2. The power management protection system of a photovoltaic power supply battery according to claim 1, wherein the energy storage module (2) further comprises a heat exchange unit (6), the heat exchange unit (6) comprises a gravity heat pipe (61) and a lifting device, a power output part of the lifting device is fixedly arranged on the bottom surface of the mounting carrier (3), one end of the lifting part of the lifting device is inserted into the ground, the other end of the lifting part of the lifting device is connected with the power output device, and the gravity heat pipe (61) is fixedly arranged on the lifting part of the lifting device and moves along with the movement of the lifting part.

3. The power management protection system of a photovoltaic power supply battery according to claim 1, characterized in that the energy storage module (2) further comprises a fan (71) and an insulation box (72), the insulation box (72) is arranged in the installation carrier (3), the battery installation frame (4), the rotating unit and the heat exchange unit (6) are arranged in the insulation box (72), a through hole for the gravity heat pipe (61) to penetrate out is formed in the insulation box (72), and the fan (71) is installed and fixed in the energy storage module (2).

4. The power management protection system of a photovoltaic power supply battery according to claim 1, characterized in that the rotating unit specifically comprises a hinge part, a driving mechanism (51) and wheels, wherein two ends of the hinge part are respectively connected and fixed with any two adjacent battery bins (41), a moving component of the driving mechanism (51) is installed below the installation panels of two ends of the battery installation frame (4), the wheels are arranged below the lowest battery bin group (42) of the battery installation frame (4), the moving component is connected with a power output device of the driving mechanism (51), and the power output device can enable the moving component to move to a set position, wherein the middle battery bin (41) of the lowest battery bin group (42) of the battery installation frame (4) is fixed on the installation carrier (3).

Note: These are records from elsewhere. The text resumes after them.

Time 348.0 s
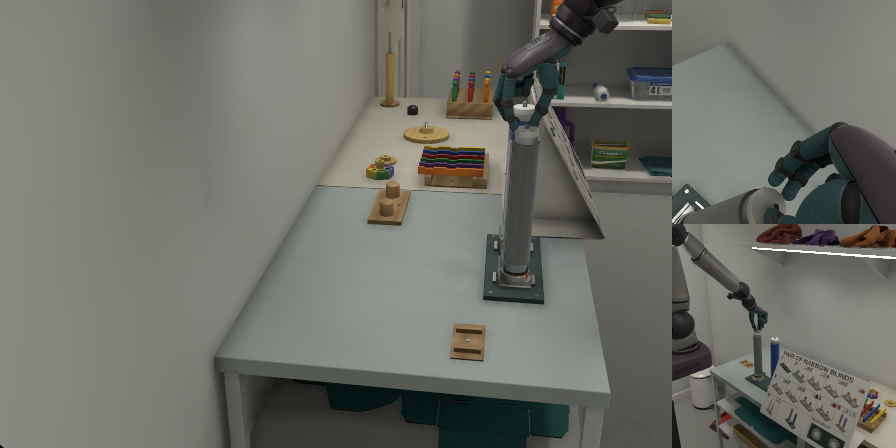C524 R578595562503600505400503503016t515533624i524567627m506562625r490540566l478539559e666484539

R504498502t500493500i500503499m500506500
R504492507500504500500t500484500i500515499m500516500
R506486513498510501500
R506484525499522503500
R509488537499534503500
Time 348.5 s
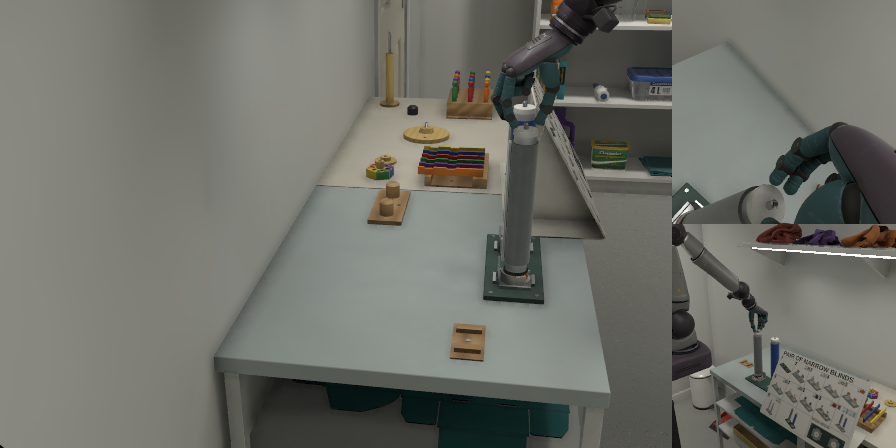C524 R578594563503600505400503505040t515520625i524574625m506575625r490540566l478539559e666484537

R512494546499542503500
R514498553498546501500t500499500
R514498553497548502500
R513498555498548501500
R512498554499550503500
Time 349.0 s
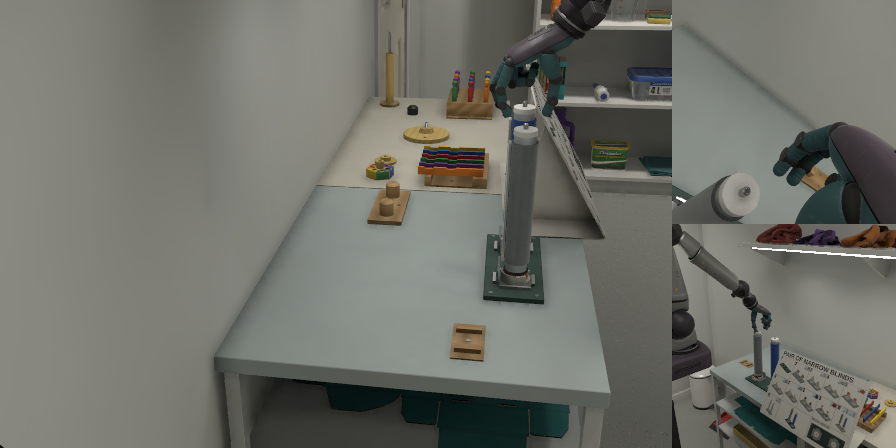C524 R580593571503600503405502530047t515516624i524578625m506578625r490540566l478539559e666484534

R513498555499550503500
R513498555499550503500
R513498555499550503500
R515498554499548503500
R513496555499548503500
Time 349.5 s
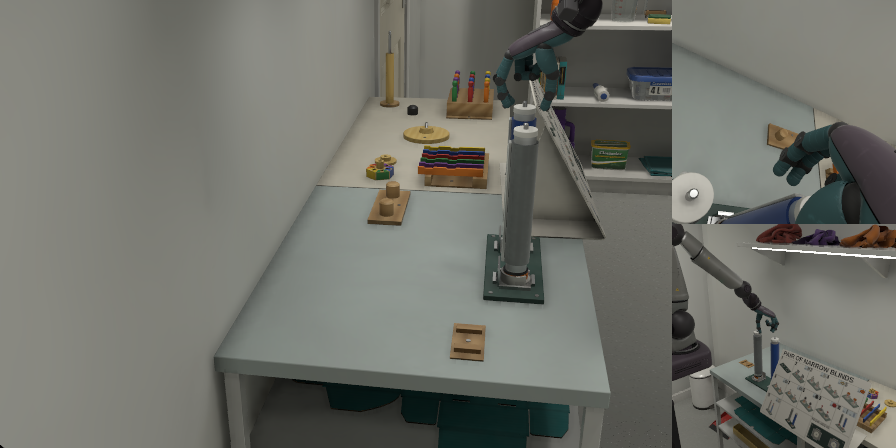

5. The system of claim 4, wherein the maximum opening and closing angle of the hinge is not greater than 10 degrees and not less than 5 degrees.

6. The power management and protection system of a photovoltaic power supply battery according to claim 1, characterized in that the heat exchange unit (6) further comprises a temperature detection module and a control module, wherein the temperature detection module is installed on the battery installation frame (4) and is connected with the control module through signals, and the control module is connected with a power output part of the lifting device to adjust the lifting of the gravity heat pipe (61).

7. The power management protection system of a photovoltaic power supply battery according to claim 1, further comprising an automatic control module (8), wherein the photovoltaic cell module (1) is in signal connection with the automatic control module (8), and the control system is in signal connection with the energy storage module (2), so that electricity emitted by the photovoltaic cell module (1) is distributed to a user load, a power grid and the energy storage module (2) through the control system.